I have delayed writing on this post because its made me do a lot of thinking. I am 55 years old and have a BS who is 21, and a SD, 17. SO took custody of SD when she was 8 because of BM’s neglect. We all moved in together when BS was 13 and SD was 11. SD and BM always thought that SD would go back to BM when BM got her life together. That never happened, although their belief that SD’s living arrangements were temporary definitely shaped our family dynamics, and was a major instigator in the problems we have had over the years. I was not aware of that belief until a few years after SD moved in, and in hindsight, it explains why SD, SO, and I have had so many difficulties. SD, thinking she was leaving at anytime (her friends would write in her yearbook, every year, “so sorry you’re moving, I’m going to miss you”, and then she would be back). SD never felt it necessary to bond with anyone in the family, and year after year, BM would never get her life together enough (like having a job and a place to live), and let SD down.
This is what I would do differently:
1. Not believe that I can fix everything. I can’t fix SO’s and SD’s relationship nor can I fix them. They are who they are, and its up to them to get along or not.

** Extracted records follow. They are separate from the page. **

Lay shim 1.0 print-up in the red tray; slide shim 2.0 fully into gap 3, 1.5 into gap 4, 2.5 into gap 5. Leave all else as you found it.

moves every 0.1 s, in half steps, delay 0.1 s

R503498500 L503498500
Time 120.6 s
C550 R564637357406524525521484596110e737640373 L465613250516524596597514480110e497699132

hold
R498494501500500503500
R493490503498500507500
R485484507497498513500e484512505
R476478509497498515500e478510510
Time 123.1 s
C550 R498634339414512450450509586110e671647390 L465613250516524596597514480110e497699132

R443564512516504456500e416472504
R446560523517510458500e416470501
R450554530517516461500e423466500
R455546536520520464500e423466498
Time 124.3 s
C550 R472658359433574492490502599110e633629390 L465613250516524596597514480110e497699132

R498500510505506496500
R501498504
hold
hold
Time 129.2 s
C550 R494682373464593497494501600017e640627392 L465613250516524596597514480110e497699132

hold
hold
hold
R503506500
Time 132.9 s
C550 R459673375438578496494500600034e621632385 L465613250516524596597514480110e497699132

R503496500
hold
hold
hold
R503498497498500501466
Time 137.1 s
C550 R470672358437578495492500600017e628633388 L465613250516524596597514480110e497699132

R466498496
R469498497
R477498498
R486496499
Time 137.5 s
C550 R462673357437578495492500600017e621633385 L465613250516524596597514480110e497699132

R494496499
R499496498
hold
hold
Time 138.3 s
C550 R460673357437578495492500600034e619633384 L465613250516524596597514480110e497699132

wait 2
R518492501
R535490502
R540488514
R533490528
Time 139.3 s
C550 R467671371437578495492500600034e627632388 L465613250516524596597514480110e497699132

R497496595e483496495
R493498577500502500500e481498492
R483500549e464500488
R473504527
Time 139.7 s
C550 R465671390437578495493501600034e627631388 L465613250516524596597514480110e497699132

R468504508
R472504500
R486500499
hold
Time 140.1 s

2. Not bad talk about BM to SD. Yup, I broke the golden rule, and I’m not proud of it. The woman is everything I worked not to be, and when I think of her, disgust comes to mind. I let it get the best of me. I should have been better than that, and its something I will always be sorry for, no excuses.
3. Not believe that by just my existence, being a role model of a woman who can be successful in her careers and be self sufficient financially and personally would have more influence with SD than a loser of a BM. When I write this I sound so full of myself, but I really believed it. Shame on me – I should have known better.
All of this either blows my self-confidence to Hades, or puts me in my place (probably both).